Species of flowering plant

Hovea tasmanica is a flowering plant in the family Fabaceae, endemic to Tasmania, Australia. It is a shrub with very narrowly elliptic or narrowly oblong or strap-like leaves, groups of two or three mauve pea flowers, and moderately hairy, sessile pods.

==Description==
Hovea tasmanica is a shrub that typically grows to a height of up to 3 m and is covered with brown to grey, often coiled or curved hairs. The leaves are very narrowly elliptic or narrowly oblong to strap-shaped, 15–50 mm long and 4–9 mm wide on a petiole 3–5 mm long. There are stipules 0.5–1.0 mm long at the base of the petioles. The flowers are mostly borne in groups of two or three on a peduncle 0.5–4 mm long, each flower on a pedicel 1.5–3 mm long, with egg-shaped bracts and bracteoles 0.7–2 mm long at the base.

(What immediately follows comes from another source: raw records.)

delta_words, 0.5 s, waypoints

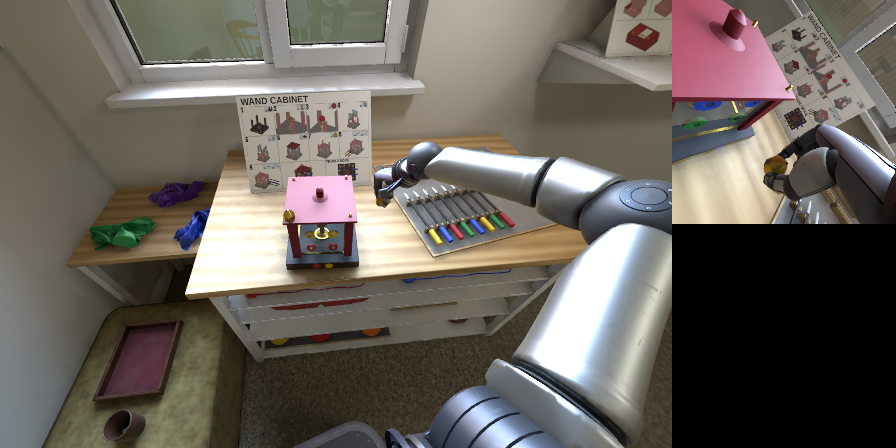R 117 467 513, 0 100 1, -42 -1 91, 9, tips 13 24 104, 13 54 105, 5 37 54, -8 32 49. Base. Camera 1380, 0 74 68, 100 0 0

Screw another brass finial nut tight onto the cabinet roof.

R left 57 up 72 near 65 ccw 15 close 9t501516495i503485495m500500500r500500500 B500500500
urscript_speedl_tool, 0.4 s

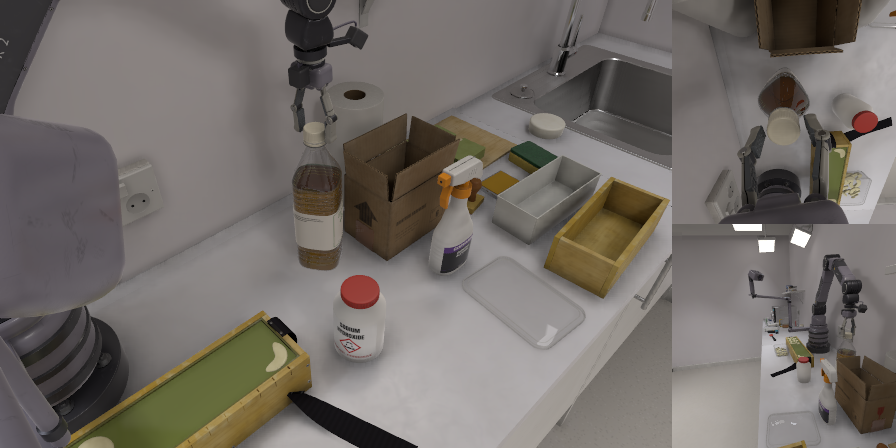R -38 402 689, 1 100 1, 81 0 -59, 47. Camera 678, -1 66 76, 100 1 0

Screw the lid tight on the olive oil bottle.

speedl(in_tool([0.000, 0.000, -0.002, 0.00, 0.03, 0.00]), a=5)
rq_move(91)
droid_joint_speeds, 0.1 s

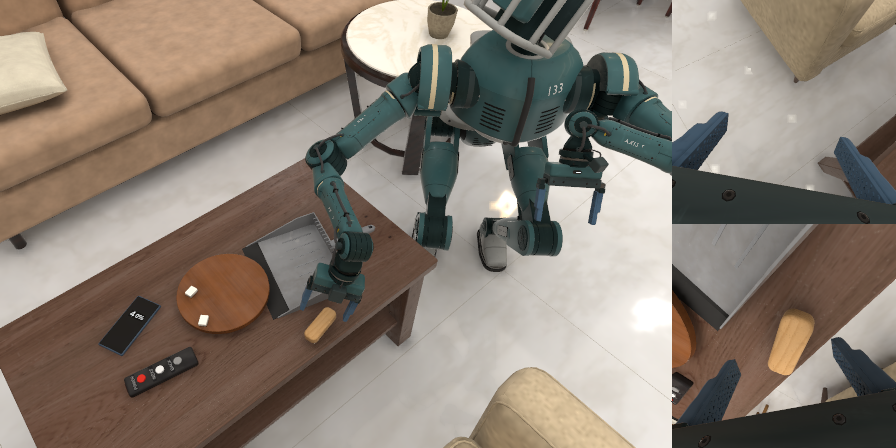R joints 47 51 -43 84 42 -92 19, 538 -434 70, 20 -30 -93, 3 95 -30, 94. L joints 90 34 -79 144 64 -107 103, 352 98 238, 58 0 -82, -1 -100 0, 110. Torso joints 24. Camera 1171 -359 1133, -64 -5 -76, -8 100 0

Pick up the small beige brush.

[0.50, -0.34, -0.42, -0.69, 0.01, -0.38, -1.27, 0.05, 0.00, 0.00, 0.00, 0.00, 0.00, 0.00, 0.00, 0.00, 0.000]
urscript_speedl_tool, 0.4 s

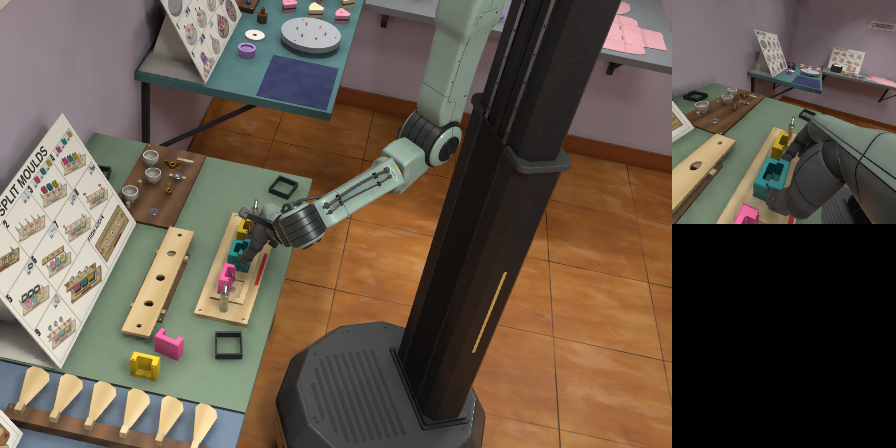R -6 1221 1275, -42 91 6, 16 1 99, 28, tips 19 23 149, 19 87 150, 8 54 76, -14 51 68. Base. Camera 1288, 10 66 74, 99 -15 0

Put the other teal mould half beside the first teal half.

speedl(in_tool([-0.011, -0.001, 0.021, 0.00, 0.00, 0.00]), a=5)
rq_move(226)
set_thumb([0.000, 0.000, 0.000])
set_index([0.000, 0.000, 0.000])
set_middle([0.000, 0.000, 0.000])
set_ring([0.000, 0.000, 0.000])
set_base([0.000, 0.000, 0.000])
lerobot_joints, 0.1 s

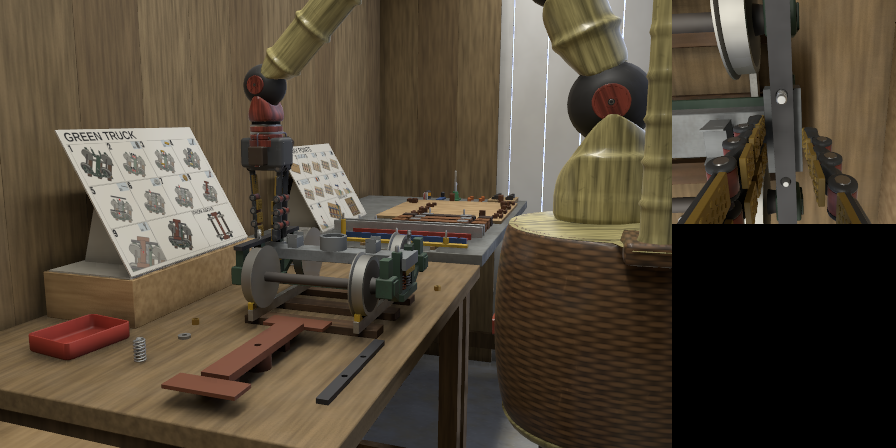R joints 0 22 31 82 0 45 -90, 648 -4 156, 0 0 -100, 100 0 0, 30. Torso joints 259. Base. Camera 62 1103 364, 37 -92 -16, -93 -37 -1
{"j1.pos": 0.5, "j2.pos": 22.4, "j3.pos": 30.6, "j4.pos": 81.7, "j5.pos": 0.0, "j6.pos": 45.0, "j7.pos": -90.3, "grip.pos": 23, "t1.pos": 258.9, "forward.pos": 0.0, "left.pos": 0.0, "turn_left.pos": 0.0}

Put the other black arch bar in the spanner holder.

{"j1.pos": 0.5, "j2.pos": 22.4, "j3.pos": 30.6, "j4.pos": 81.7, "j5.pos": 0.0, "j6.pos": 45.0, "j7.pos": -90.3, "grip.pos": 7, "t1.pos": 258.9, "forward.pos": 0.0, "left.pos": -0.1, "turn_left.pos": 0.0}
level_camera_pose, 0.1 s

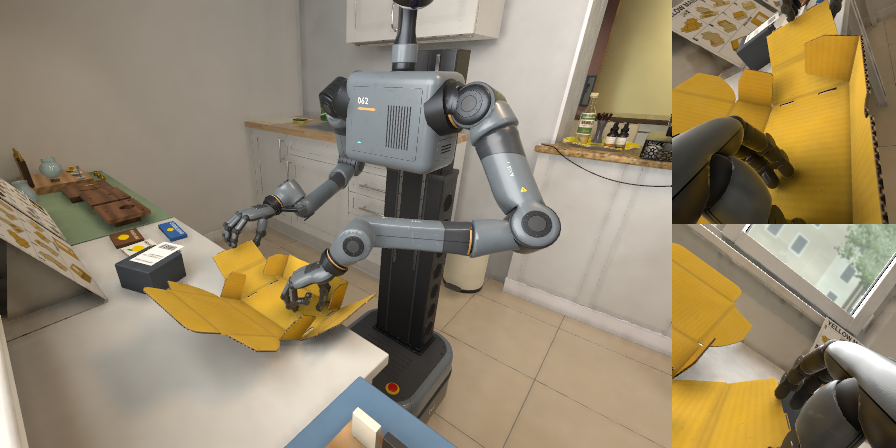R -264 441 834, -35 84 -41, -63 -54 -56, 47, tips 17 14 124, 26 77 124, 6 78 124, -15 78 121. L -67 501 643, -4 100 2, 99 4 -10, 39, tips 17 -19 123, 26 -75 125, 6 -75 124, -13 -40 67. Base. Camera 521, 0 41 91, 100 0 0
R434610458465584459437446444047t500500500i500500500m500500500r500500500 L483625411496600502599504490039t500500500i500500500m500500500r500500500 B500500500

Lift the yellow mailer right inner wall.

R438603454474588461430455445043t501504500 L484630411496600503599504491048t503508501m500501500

The sepals are 4–6 mm long and joined at the base, forming a tube 2.5–3.2 mm long, the upper lip about 3 mm wide. The petals are mauve, the standard petal 7.8–9 mm long with a central purple "flare", the wings 2.8–3.4 mm wide. Flowering occurs in September and October and the pods are sessile and moderately hairy, the seed with an aril about 4 mm long.

==Taxonomy and naming==
Hovea tasmanica was first formally described in 2001 by I.R. Thompson and the description was published in Australian Systematic Botany.

==Distribution and habitat==
This hovea grows on dry rocky ridges of slopes in forest or scrub in central and north-eastern Tasmania.